Choć Antoni Czechow osadził swoją „komedię w czterech aktach” na wsi przełomu XIX i XX w., to ta uniwersalna historia mogłaby wydarzyć się wszędzie. Tekst prapremierowo wystawiono w 1896 r. w Petersburgu – ta realizacja okazała się fiaskiem (spektakl zagrano tylko kilka razy). Tytuł „odczarował” sam Konstantin Stanisławski, który zrealizował „Mewę” w 1898 r. w Moskiewskim Teatrze Artystyczno-Powszechnym. Srebrzysty wizerunek ptaka został umieszczony później na kurtynie teatru i znalazł się też w jego logo.
Prapremiera polska miała miejsce w Teatrze Miejskim w Krakowie 2 marca 1907 r., z Andrzejem Mielewskim jako Konstantym, Ireną Solską w roli Niny i Aleksandrem Zelwerowiczem w roli Dorna.
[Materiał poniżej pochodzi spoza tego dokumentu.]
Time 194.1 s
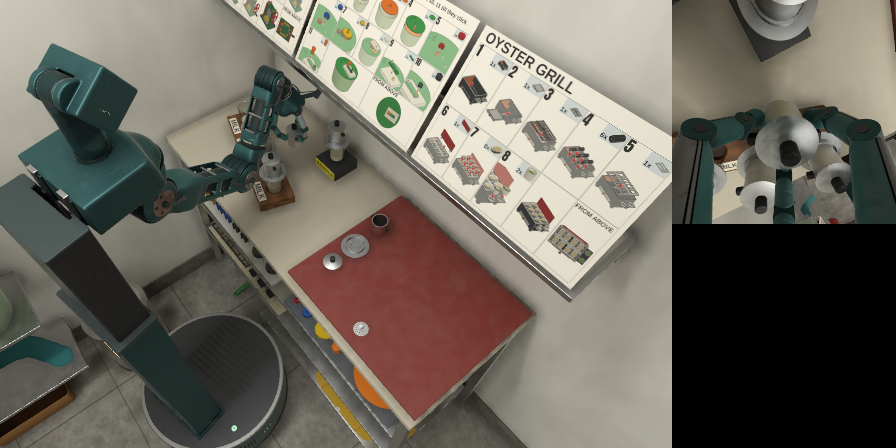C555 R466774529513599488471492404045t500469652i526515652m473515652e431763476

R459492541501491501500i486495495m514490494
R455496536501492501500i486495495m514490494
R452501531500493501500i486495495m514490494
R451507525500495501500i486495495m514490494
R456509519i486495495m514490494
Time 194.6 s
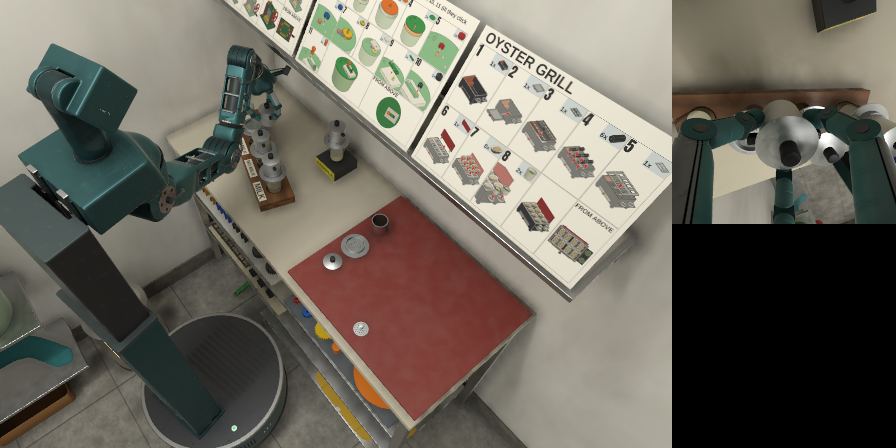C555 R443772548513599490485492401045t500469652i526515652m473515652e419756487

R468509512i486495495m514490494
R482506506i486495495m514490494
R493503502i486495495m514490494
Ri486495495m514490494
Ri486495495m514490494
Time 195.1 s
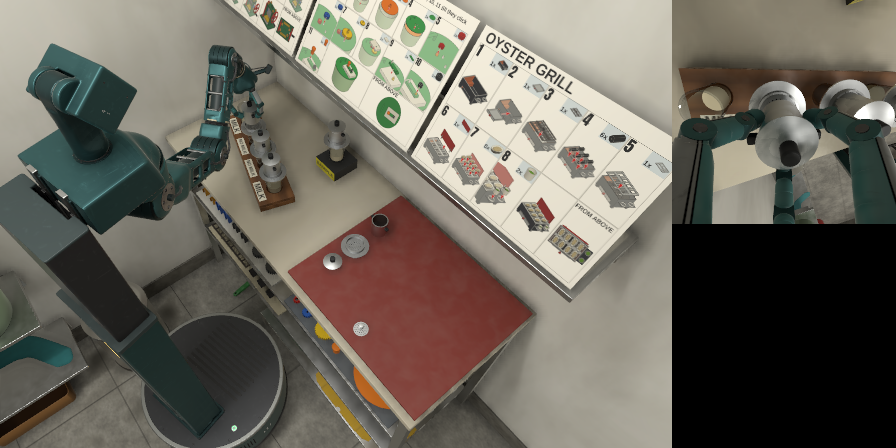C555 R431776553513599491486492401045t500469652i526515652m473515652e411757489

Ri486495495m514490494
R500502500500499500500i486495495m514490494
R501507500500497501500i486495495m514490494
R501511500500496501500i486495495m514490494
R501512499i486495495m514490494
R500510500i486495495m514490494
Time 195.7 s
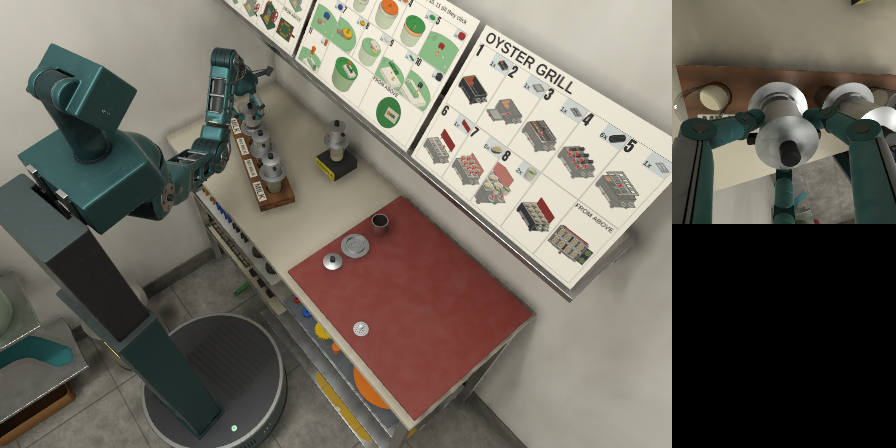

Od tej pory „Mewa” doczekała się wielu realizacji. Nic w tym dziwnego, tekst ten należy do najbardziej tajemniczych i otwartych na mnogość interpretacji dramatów mistrza.
Pobyt na prowincji staje się pretekstem do opowiedzenia historii dziesięciu indywidualności. Atmosfera jest duszna, bohaterów trawi marazm, na jaw wychodzą kolejne frustracje wywołane niespełnieniem, czy to na polu prywatnym, czy zawodowym. Tu nikt nie żyje naprawdę, wszyscy kurczowo trzymają się własnej iluzji.
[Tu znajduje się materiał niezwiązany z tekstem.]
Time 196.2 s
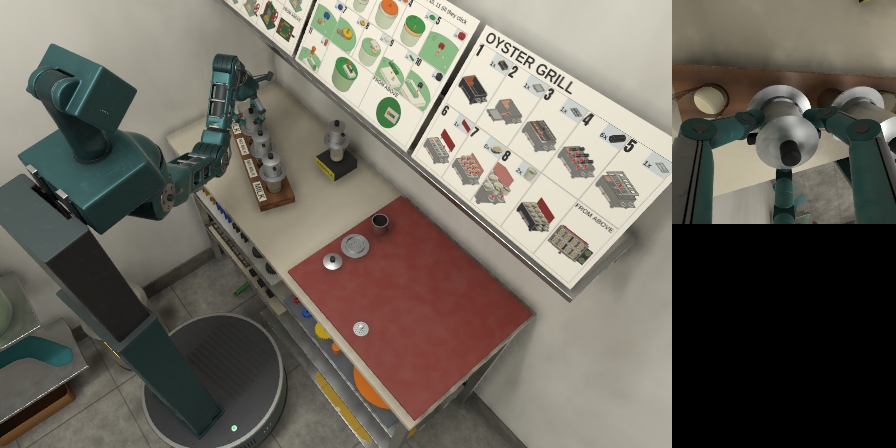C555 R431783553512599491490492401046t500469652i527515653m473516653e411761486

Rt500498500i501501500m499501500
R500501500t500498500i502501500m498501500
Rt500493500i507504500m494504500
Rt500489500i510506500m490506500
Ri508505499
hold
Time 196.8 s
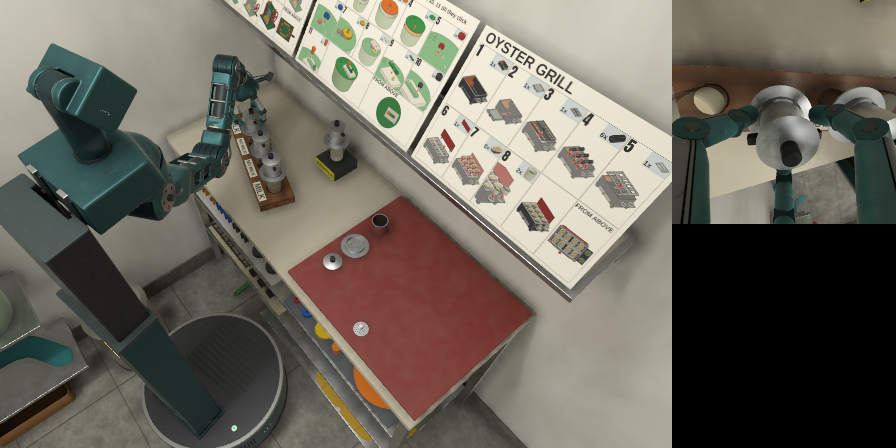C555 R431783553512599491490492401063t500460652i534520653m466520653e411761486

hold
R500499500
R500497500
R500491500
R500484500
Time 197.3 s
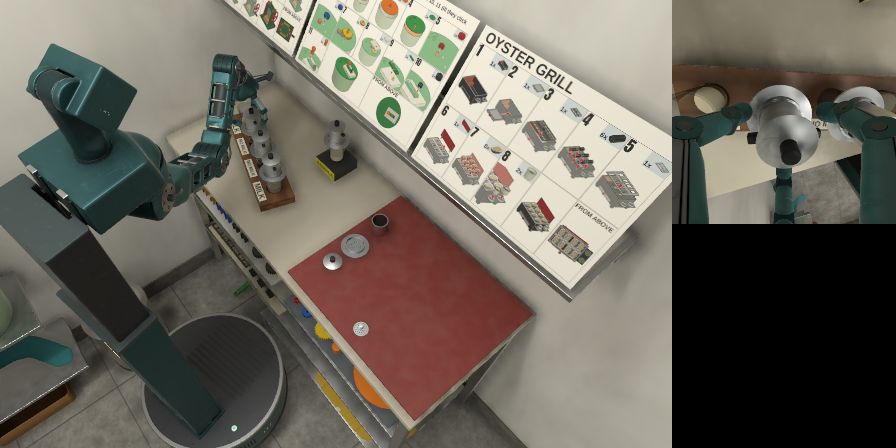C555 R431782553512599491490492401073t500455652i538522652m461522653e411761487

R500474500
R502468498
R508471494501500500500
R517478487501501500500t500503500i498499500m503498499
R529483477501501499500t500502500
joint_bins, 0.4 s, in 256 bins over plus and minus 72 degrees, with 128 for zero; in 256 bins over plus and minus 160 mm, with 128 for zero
Jedni wydają się być na szczycie, drudzy dopiero do tego aspirują. Jest więc i wybitna aktorka Arkadina, i młoda Nina, która rozpaczliwie marzy o podobnym zajęciu, odnoszący sukcesy pisarz Trigorin i Trieplew, syn Arkadiny, który pragnie zostać niezależnym artystą. Są też tacy, którzy zamiast tworzyć, chcą inspirować, tak jak rozczarowana życiem Masza, marząca o tym, by zostać czyjąś muzą. Dlaczego zawsze ubierasz się na czarno? – pyta Maszę, ubogi wiejski pisarz Miedwiedienko. To żałoba – odpowiada. Po kim? – dopytuje. Po moim życiu – stwierdza dziewczyna.
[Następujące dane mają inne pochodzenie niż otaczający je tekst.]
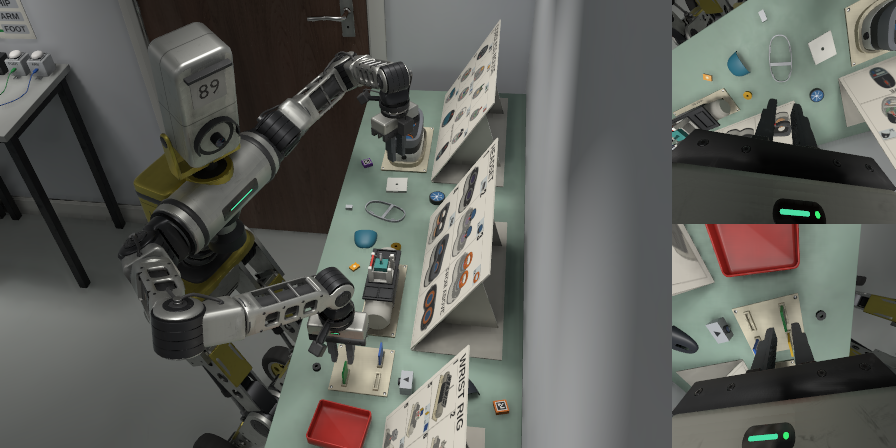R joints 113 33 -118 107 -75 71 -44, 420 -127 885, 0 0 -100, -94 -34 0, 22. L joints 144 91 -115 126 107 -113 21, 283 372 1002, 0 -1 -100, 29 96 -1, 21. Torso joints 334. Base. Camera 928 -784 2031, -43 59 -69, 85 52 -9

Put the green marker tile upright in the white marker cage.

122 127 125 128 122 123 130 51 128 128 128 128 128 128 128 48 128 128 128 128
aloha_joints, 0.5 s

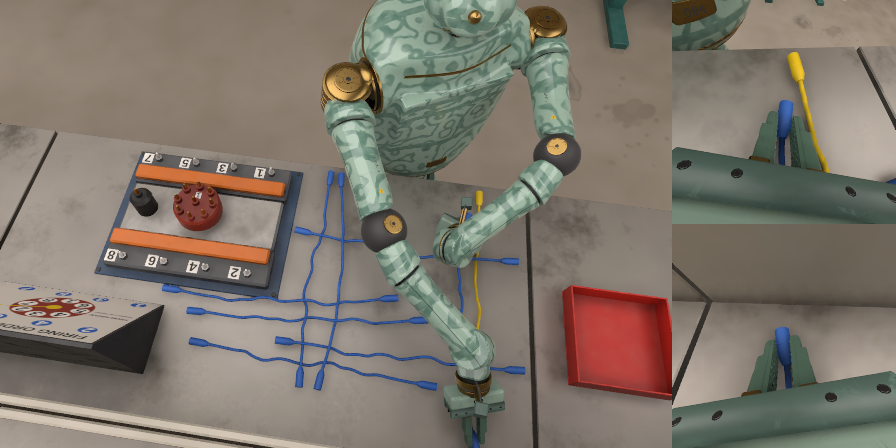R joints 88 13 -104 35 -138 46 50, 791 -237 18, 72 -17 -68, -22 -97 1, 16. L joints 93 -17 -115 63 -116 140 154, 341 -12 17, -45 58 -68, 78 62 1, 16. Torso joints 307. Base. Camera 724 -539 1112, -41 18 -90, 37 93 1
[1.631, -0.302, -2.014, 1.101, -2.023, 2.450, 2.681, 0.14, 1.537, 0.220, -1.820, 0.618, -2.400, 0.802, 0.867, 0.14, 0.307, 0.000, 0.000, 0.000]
Ten najsłynniejszy chyba dialog z „Mewy” dobrze oddaje nastroje wszystkich bohaterów. Wszystkim czegoś brakuje, tęsknią za miłością, tęsknią za artystycznym spełnieniem. Zatracają się, gdy brakuje im odwagi, by podążyć za marzeniami, albo zmierzyć się z tym, że pogoń ta kończy się porażką.
"Pomimo pewnej komediowości w „Mewie” na pierwszy plan wysuwa się tragizm tkwiący w postaciach i relacjach między nimi. I ten ich dramat – mam nadzieję, widz również odczyta i będzie mógł go przełożyć na swoją rzeczywistość, na bliskich, na siebie. Wierzę, że wyjdzie z tego spektaklu zmieszany – jednocześnie z poczuciem, że świetnie się bawił, ale także, że dostarczyliśmy mu refleksji" – Cezary Iber, reżyser.